The Decameron tells the story of ten friends who shelter in place, trading tales while the plague rampages through the city. These ribald tales give little thought to medieval notions of sacredness or piety; indeed, the society the young, sequestered people describe is hypocritical and cheerfully amoral. Priests are portrayed as stupid, lustful, greedy connivers. Illicit sex is exalted. The earthy realism of the Decameron, written in Italian vernacular rather than classical Latin verse, sounded a fanfare for the approaching Renaissance.
I asked Pomata about Italy’s economic experience after the Black Death. “It was a great time to be an artisan,” she said. “Suddenly, labor was scarce, and because of that, market wages had to go up. The bourgeoisie, the artisans, and the workers started to have a stronger voice. When you don’t have people, you have to pay them better.” The relative standing of capital and labor reversed: landed gentry were battered by plunging food prices and rising wages, while former serfs, who had been too impoverished to leave anything but a portion of land to their eldest sons, increasingly found themselves able to spread their wealth among all their children, including their daughters. Women, many of them widows, entered depopulated professions, such as weaving and brewing.
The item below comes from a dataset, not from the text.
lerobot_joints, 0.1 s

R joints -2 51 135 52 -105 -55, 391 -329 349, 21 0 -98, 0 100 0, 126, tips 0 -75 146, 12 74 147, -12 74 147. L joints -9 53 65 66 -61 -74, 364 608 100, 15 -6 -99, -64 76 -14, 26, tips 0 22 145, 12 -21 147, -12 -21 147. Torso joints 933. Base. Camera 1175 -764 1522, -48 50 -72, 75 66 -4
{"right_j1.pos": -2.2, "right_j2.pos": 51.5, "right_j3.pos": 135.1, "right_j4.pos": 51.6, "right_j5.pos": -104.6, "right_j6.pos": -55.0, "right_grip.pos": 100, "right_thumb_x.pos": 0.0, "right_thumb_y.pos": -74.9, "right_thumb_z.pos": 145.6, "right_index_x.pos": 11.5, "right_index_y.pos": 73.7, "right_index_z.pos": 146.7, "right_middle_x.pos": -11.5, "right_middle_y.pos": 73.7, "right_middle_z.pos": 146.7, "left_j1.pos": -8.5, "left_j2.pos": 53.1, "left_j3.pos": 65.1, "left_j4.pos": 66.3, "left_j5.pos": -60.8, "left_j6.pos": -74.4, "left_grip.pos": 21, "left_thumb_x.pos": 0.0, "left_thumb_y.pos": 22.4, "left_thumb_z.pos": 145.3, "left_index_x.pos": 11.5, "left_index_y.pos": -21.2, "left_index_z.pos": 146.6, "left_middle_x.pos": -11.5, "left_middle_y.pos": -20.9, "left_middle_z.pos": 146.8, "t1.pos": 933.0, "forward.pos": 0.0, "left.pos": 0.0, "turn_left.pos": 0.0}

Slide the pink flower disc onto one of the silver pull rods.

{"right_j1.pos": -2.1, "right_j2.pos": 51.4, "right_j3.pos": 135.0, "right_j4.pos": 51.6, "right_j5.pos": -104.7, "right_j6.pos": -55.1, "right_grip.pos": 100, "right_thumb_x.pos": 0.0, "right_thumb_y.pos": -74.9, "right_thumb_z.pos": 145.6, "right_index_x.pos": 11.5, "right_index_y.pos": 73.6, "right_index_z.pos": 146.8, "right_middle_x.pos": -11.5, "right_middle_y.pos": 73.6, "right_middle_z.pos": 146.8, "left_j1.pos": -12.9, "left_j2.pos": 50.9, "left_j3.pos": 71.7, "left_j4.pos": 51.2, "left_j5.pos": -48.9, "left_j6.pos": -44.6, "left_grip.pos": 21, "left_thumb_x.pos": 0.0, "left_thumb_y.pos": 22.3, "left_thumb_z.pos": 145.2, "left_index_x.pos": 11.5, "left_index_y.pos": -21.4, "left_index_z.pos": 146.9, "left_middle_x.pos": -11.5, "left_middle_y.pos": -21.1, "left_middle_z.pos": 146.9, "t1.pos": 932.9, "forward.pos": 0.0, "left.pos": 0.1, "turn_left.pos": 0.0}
“What happens after the Black Death, it’s like a wind, fresh air coming in, the fresh air of common sense,” Pomata said. The intellectual overthrow of the medieval medical establishment was caused by doctors who set aside the classical texts and gradually turned to empirical evidence. It was the revival of medical science, which had been dismissed following the fall of ancient Rome, a thousand years earlier.
“After the Black Death, nothing was the same,” said Pomata. “What I expect now is something as dramatic is going to happen, not so much in medicine but in economy and culture. Because of danger, there’s this wonderful human response, which is to think in a new way.”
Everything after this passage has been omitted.